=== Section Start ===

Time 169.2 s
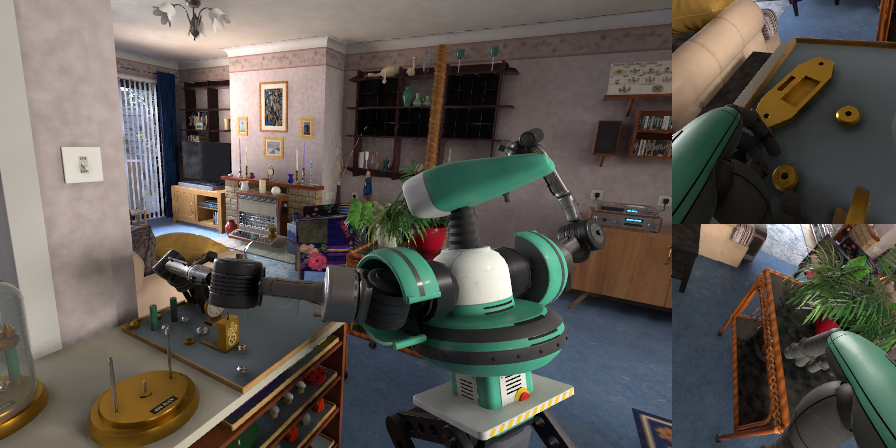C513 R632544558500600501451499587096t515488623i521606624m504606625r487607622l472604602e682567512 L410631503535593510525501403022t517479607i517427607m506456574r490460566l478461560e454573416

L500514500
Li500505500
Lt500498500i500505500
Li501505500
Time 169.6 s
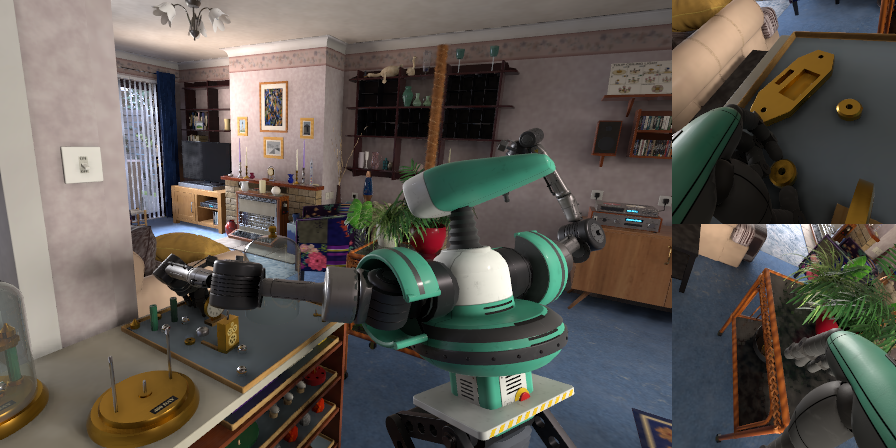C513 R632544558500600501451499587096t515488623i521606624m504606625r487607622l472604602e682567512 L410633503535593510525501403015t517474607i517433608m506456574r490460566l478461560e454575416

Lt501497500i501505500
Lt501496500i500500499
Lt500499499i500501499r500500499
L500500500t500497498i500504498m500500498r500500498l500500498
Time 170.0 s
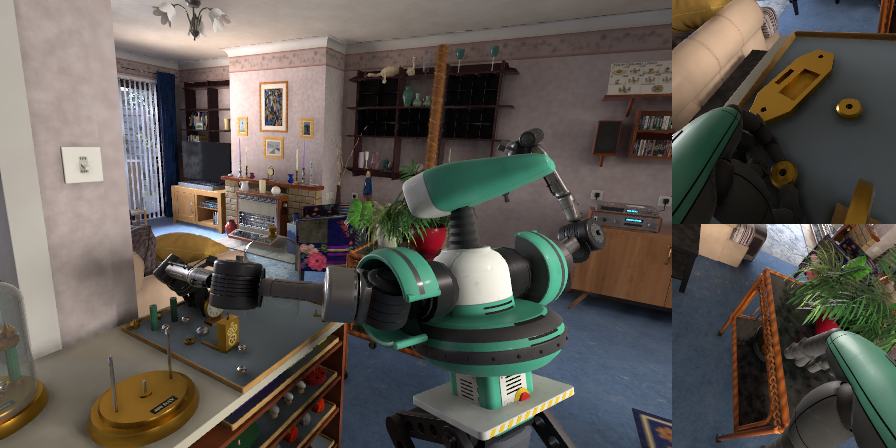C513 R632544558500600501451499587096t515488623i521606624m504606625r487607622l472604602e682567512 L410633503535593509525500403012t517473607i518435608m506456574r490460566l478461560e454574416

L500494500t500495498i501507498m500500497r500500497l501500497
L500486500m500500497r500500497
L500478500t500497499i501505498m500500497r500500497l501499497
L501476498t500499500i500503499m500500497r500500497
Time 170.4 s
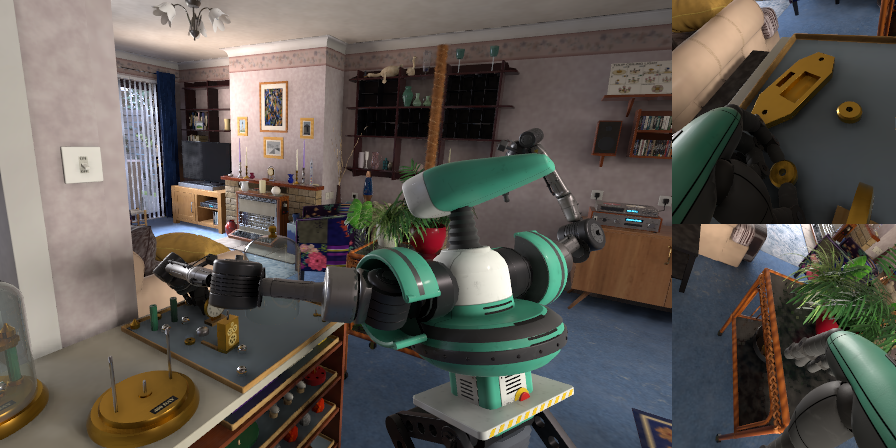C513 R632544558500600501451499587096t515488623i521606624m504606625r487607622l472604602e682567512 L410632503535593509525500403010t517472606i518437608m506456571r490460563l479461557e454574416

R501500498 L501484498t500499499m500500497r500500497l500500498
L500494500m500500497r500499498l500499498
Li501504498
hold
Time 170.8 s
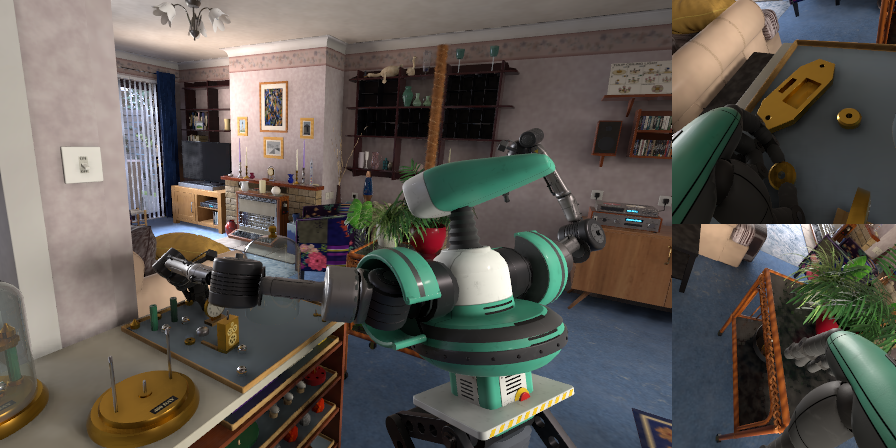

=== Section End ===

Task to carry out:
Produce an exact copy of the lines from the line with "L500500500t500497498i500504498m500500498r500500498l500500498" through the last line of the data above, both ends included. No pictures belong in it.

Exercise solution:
L500500500t500497498i500504498m500500498r500500498l500500498
Time 170.0 s
C513 R632544558500600501451499587096t515488623i521606624m504606625r487607622l472604602e682567512 L410633503535593509525500403012t517473607i518435608m506456574r490460566l478461560e454574416

L500494500t500495498i501507498m500500497r500500497l501500497
L500486500m500500497r500500497
L500478500t500497499i501505498m500500497r500500497l501499497
L501476498t500499500i500503499m500500497r500500497
Time 170.4 s
C513 R632544558500600501451499587096t515488623i521606624m504606625r487607622l472604602e682567512 L410632503535593509525500403010t517472606i518437608m506456571r490460563l479461557e454574416

R501500498 L501484498t500499499m500500497r500500497l500500498
L500494500m500500497r500499498l500499498
Li501504498
hold
Time 170.8 s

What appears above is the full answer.